Three-dimensional Liver Respiratory Motion Tracking in Ultrasound Images via Vascular Structural Projection Optimization and Multi-path Constrained Estimation

Two-dimensional ultrasound (US) imaging is widely used in abdominal interventional procedures. However, liver respiratory motion and the lack of spatial structure information in 2-D US images significantly impact the accuracy of interventions. This work aimed to construct a 3-D respiratory motion model of the liver based on optimized structural vector projection of US images to improve liver motion tracking accuracy. This work first extracts vascular topological information from 3-D US images and tracks 2-D vessel motion in 2-D US images.
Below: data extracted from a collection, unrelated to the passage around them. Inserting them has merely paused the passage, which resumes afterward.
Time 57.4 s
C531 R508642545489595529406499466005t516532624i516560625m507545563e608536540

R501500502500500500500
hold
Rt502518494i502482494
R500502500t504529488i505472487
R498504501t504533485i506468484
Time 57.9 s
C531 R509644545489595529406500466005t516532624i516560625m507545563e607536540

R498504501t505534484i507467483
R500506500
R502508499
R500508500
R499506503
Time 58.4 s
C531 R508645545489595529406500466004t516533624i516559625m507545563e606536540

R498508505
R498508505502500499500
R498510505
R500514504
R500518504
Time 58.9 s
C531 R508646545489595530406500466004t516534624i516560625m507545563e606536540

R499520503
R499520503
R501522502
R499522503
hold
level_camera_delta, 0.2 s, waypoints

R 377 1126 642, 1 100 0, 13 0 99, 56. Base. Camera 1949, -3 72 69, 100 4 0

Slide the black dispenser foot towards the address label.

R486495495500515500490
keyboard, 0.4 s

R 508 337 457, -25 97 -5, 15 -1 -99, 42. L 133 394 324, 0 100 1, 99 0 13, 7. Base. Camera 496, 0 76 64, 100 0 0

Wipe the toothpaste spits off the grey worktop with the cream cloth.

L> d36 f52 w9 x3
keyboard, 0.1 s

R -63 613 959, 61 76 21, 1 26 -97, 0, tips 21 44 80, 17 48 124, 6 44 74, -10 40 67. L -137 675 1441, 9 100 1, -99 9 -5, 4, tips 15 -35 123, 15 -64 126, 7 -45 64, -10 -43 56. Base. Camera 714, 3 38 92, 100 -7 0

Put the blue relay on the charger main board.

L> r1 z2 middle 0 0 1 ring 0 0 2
The 2-D vessel motions are spatially mapped to 3-D space via topological information, enabling 3-D liver motion estimation through structure vector projection optimization. To enhance estimation accuracy in sequential US images, a multi-path constrained optimization strategy is used to evaluate and select optimal 3-D motion vectors as the final estimation result. This framework ultimately establishes a 3-D respiratory motion model of the liver based on structural vector projection analysis. The proposed motion model is validated using both simulated and clinical US data. Experimental results demonstrate that the method achieves an average motion estimation error of less than 2mm and outperforms existing methods in the evaluated experiments, indicating its capability for accurate 3-D respiratory motion tracking tasks.